Bugün sizlere hiç hoşlanmadığım ancak yazmak zorunda kaldığım çok önemli bir konudan, fitneden bahsetmek istiyorum. Neden böyle tatsız bir konuyu dile getirdiğimi yazının sonunda inşallah anlayacaksınız.
İnsanlığın bu dünya planında VAR edildiği AN dan itibaren var olan fitne, tüm insanlığın bir felaketi olduğu gibi İslam ümmetinin de başına çok büyük dertler açmış, zaman zaman felaketlere sürüklemiş ve kuran-ı kerimde onlarca ayetle ifade edilerek lanetlenmiş bir hasetlik duygusudur. Kelime anlamı bakımından birçok şekilde ifade edilse de hepimizin bildiği gibi asıl ifadesi bozgunculuk, ayrımcılık ve kargaşa çıkarmak olarak basit bir şekilde anlamamız yeter. Fitne, tamamen şeytanın insanların nefslerine taktığı bir tasmadan ibarettir. Daha anlaşılır bir ifade ile Müslümanlar arasında bölücülük yapmak, onları sıkıntıya, zarara, günaha sokmak, insanları isyana kışkırtmaya çalışmak fitnedir.
Muhammed Hadimi hazretleri de Berika’da yetmişten fazla fitne çeşidi olduğunu beyan etmektedir. Yüce kitabimiz kuran-ı kerim -“Fitne çıkarmak, adam öldürmekten daha kötüdür.” (Bekara -191)
-“Kâfirler birbirinin dostları, yardımcılarıdır. Eğer, Allahü teâlânın emirlerini yerine getirmez, kendi aranızda dost olmazsanız, yeryüzünde, kargaşa, fitne ve büyük fesat çıkar.” (Enfal -739) diyerek fitnenin ne kadar büyük bir günah ve salgın bir hastalık olduğuna dikkatimizi çekmektedir.

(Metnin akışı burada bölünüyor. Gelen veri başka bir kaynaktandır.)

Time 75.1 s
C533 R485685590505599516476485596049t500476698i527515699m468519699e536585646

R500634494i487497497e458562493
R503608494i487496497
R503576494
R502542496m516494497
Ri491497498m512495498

Yukarıda da arz ettiğim gibi benim bu tatsız konuyu gündeme alışımın sebebi tam da bu. Sevgili dostlarım, rabbimize hamd ve senalar olsun ki yavaş da olsa büyüyor, gelişiyoruz. Doğal olarakta her defasında zikrettiğimiz gibi veren elimiz saydığımız FARKEDER derneğimizde gelişip büyüyor. Hal böyle olunca maalesef bizlerde hiç ummadığımız ve beklemediğimiz insanların (!) “ Allah onları islah etsin” fitnenin ve fitnecilerin hedefi oluyoruz. Lütfen ilmimize ve bir birimize sahip çıkalım. Fitneye karşı uyanık olalım. Bu öğreti ile ve bizimle ilgili ne duyuyor, ne biliyorsanız usulü erkânınca, kimse ile kavga edip sıkıntıya girmeden hemen yerinde ve anında müdahale edip, HAKKIN hukuku gereğince doğrudan yana tavrınızı koyunuz. Ola ki sizin bir şüpheniz tereddüttünüz varsa bildiğiniz gibi müracaat kapısı her daim hepinize açık. Hiç çekinmeden sorup, sorgulayıp kendi idrakinizce değerlendirerek HAKİKATİ kendiniz görün. Size bir başkası (fitne) kendince fesatça düşüncelerini empoze etmesin. Zira bu kutlu ışık o kadar değerli ki… Bir AN lığına bir şüpheye düşer de delalete yönelirseniz işte o zaman fitne amacına ulaşır. Rabbimiz bizleri hepimizi FİTNENİN VE FİTNECİNİN ŞERRİNDEN KORUSUN.